The future of MAT - where are the killer features?

It is kinda quiet in here recently. Devs got some off time after release crunch? … or more likely busy chewing on reported issues :wink:

So now that the cat is finally out of bag and everyone had a chance to pet it… I can’t help but keep asking myself what are the killer features that will make me switch? So far most of the current features are present in one form or another in competition s/w.

Gathering it all in one app sounded like a killer feature to me initially. But on a closer inspection - thanks to single app window UX paradigm (i.e. working on one thing at a time only, having to constantly switch contexts) - turned to be a limiting factor instead.
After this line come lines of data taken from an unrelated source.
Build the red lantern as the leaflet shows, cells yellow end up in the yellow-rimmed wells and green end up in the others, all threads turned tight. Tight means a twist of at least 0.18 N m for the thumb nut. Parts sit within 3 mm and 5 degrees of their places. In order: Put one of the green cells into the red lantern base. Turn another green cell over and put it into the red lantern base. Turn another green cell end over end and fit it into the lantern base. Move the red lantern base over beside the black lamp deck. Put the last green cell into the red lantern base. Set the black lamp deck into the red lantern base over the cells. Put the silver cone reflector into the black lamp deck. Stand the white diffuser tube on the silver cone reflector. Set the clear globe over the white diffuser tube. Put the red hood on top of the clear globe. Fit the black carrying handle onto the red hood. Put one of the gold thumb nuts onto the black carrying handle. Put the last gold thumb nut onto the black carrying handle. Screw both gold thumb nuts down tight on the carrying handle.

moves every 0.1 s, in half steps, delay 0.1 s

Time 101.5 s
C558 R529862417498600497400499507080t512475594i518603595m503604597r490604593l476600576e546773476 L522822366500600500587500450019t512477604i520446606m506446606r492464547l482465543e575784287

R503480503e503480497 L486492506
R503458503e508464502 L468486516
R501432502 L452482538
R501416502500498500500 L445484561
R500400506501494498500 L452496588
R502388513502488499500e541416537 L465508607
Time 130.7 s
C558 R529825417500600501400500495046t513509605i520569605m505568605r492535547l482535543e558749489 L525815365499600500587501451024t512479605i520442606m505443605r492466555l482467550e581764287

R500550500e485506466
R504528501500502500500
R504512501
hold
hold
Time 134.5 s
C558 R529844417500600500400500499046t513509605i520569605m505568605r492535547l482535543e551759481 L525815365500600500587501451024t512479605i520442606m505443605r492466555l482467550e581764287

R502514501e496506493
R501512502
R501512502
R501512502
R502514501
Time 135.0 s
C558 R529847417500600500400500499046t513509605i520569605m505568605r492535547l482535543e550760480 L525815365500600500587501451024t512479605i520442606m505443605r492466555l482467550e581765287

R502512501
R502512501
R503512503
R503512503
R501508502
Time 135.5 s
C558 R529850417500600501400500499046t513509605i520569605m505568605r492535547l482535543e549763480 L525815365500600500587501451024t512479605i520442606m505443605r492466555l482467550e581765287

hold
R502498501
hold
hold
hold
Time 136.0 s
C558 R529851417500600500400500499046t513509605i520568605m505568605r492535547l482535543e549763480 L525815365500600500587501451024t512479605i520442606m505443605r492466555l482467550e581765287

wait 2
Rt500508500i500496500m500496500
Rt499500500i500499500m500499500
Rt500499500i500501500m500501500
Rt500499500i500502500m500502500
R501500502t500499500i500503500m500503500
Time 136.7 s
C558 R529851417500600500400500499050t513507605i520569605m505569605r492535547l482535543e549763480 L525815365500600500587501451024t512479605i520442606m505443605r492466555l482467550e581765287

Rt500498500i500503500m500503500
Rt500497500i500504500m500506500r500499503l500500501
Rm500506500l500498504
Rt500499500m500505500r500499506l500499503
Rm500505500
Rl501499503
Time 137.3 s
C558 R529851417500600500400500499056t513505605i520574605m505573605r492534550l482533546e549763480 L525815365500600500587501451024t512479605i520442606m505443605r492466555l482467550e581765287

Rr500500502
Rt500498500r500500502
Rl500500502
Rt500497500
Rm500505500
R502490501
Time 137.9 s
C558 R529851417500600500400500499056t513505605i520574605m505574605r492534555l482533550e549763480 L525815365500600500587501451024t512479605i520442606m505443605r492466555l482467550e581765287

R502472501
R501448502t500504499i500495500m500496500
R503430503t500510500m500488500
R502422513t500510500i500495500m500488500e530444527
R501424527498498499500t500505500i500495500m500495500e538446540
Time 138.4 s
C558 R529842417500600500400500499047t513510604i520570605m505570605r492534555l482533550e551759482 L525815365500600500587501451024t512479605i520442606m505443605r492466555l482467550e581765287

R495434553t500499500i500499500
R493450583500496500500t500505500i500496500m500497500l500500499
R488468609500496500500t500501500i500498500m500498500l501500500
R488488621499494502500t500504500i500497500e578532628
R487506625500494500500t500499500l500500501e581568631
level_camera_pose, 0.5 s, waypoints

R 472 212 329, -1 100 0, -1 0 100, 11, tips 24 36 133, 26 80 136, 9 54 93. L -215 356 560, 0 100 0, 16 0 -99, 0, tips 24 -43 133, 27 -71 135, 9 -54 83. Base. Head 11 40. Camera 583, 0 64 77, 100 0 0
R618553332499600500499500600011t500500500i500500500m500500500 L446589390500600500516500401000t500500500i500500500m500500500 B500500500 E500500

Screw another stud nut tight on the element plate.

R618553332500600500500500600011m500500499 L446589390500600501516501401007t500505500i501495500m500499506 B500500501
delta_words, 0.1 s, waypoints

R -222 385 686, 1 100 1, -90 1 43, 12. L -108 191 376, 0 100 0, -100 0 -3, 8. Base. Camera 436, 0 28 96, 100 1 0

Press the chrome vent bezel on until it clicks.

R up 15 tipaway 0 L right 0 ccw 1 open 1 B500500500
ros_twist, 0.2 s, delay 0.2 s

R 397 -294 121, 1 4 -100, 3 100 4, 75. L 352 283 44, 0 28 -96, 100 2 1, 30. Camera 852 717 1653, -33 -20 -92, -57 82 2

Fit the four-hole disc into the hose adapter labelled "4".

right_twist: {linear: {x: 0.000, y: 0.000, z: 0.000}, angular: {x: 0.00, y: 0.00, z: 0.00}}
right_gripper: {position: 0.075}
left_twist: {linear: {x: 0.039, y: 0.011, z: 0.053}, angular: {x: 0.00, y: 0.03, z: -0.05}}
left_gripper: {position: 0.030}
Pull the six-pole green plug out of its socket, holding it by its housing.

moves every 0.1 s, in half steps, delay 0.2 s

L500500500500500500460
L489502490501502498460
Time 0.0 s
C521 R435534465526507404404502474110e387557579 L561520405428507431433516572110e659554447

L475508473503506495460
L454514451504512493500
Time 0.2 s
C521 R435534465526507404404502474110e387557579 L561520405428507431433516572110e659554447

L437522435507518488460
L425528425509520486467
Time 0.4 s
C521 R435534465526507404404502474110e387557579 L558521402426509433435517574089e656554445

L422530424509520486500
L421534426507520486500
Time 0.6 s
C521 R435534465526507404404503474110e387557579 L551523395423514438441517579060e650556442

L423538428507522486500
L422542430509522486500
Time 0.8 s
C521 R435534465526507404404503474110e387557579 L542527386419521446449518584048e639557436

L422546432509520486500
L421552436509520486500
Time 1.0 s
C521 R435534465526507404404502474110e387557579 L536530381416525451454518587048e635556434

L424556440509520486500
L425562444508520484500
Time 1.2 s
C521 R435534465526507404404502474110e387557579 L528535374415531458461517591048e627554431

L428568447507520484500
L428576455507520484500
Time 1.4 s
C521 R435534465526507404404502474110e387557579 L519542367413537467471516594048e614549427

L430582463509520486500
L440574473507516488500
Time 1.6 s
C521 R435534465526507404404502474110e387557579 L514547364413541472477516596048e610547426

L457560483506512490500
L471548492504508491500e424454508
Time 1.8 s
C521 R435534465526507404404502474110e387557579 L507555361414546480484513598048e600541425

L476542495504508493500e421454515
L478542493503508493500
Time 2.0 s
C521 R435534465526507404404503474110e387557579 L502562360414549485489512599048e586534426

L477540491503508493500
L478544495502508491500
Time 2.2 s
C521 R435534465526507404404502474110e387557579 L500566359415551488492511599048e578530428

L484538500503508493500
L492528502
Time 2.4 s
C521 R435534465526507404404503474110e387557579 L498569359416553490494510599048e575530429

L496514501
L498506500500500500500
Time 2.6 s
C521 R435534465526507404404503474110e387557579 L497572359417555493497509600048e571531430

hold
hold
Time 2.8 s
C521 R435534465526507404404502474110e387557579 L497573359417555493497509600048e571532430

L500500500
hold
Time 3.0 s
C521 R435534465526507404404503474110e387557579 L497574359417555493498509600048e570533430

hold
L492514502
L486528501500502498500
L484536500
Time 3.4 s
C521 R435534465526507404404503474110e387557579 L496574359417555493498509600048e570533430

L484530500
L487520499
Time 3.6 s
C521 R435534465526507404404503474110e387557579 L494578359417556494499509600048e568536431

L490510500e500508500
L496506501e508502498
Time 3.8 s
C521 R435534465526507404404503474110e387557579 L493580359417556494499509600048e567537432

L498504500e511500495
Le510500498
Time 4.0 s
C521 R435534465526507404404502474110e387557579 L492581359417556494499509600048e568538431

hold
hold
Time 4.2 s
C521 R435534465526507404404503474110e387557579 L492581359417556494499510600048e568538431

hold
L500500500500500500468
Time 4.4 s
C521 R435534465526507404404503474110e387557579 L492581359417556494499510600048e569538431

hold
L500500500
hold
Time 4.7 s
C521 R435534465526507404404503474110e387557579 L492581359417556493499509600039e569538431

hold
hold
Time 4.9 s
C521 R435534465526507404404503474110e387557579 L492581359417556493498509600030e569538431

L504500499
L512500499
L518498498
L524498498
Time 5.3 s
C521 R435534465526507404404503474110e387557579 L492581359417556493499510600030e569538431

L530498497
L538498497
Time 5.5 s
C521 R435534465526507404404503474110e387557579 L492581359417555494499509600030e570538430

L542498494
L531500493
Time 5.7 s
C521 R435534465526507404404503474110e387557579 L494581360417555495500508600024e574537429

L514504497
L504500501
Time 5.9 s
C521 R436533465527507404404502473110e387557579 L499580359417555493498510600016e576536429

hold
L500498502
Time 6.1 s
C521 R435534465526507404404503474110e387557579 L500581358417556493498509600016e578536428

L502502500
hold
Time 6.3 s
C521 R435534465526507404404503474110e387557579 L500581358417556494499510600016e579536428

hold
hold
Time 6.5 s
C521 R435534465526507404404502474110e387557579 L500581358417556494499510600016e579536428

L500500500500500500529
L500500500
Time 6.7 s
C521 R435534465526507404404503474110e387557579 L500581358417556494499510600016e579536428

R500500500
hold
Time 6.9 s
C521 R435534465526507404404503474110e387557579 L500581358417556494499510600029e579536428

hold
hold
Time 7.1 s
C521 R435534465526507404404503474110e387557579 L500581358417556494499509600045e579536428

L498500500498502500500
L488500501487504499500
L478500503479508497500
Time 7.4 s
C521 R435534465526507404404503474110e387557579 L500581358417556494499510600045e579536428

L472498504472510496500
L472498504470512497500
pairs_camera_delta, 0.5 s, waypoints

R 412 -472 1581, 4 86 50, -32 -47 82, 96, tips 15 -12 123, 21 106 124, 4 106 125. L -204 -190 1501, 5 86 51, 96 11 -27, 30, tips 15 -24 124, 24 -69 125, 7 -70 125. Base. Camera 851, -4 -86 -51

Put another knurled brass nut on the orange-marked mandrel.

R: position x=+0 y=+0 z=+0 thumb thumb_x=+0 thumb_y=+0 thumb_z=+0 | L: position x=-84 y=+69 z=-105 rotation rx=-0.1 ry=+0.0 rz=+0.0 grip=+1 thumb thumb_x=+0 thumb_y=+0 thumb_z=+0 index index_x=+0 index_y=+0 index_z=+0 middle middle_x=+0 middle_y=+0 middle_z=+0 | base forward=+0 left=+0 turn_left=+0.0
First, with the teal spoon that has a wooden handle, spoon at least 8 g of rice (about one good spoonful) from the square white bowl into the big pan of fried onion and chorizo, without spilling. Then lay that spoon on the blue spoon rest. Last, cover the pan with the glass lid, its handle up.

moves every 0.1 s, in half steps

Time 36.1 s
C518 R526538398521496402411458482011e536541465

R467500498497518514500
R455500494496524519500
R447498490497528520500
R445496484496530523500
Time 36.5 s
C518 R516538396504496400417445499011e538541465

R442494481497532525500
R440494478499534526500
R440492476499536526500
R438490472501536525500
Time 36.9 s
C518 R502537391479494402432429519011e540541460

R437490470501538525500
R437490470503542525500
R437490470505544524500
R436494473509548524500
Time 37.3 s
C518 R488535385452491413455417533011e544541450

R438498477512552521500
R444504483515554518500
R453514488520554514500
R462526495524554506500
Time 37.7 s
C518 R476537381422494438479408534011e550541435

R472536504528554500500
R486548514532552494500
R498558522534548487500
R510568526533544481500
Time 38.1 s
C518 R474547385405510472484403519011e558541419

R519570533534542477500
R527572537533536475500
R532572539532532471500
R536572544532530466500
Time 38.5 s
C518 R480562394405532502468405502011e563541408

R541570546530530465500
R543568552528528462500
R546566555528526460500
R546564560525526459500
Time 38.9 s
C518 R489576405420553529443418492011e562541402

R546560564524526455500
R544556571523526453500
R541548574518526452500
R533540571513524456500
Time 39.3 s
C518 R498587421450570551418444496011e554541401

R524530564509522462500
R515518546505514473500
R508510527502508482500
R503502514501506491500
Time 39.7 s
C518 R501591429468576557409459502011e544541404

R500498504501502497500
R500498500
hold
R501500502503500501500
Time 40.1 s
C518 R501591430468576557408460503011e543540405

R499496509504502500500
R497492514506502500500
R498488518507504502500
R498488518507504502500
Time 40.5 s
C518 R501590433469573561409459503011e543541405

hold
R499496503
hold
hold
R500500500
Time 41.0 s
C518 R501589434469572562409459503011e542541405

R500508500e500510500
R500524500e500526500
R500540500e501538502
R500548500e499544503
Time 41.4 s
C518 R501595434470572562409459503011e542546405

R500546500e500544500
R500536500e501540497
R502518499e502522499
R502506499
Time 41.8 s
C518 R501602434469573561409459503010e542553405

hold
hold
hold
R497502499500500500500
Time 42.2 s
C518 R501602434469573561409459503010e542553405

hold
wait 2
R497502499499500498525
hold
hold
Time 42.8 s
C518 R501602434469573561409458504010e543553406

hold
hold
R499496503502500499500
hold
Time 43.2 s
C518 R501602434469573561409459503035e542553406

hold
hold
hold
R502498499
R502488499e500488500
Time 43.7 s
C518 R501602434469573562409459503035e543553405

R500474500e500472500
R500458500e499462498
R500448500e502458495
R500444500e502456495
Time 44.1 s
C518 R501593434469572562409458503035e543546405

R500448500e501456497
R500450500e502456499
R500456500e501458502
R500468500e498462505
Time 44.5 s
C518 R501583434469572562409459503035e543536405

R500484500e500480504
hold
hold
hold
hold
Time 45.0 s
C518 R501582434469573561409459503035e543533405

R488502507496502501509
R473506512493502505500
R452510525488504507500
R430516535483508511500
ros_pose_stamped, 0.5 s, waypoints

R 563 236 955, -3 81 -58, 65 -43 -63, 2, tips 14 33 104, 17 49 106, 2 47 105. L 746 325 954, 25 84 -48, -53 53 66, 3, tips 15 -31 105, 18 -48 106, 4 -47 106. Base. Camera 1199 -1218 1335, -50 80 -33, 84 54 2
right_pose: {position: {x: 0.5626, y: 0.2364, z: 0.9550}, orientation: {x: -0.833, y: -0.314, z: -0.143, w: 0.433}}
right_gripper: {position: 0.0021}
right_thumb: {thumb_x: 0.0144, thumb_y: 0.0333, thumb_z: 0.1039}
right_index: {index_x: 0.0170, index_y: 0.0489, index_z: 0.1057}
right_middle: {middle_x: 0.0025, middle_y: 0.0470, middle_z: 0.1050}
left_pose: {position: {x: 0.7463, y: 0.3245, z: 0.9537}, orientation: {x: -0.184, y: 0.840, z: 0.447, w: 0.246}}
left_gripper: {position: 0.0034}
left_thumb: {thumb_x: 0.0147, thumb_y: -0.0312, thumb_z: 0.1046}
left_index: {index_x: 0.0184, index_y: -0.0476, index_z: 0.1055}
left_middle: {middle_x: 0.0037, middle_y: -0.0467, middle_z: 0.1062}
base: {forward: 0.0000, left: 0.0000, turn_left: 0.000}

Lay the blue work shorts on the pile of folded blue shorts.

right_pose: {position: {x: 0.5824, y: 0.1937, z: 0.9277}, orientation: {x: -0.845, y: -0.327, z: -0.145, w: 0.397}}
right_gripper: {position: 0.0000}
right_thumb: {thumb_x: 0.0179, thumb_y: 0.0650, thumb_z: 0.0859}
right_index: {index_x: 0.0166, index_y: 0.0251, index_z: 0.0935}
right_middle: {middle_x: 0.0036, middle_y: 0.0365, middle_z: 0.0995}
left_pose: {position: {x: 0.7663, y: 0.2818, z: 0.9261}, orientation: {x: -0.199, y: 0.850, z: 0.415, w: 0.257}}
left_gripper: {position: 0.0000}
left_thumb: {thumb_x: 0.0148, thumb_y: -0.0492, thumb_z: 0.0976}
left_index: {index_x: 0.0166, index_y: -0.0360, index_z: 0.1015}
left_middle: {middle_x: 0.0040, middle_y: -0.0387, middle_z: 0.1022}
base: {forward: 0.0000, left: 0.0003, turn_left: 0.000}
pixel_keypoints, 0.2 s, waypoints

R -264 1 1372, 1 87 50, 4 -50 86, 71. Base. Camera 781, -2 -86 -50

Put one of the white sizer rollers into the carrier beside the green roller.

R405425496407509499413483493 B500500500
IMHO what’s the point bringing it all together if you can’t have say a material graph and layering open side by side? Subjectively no ability to detach tabs and other UI panels and permanently pin them to specific editing context is a huge downside. To me it feels as if someone obsessed with simplified slick UIs (somehow Affinity apps come to mind?) copied that to much more complicated incompatible workflow, i.e. form over function. Though even in Affinity apps you can tear off tabs and panels.

Performance - perhaps. Can’t really judge on this one. Subjectively some equivalent ops do feel indeed faster. You really need to run a big scale automated production pipeline to gain from it.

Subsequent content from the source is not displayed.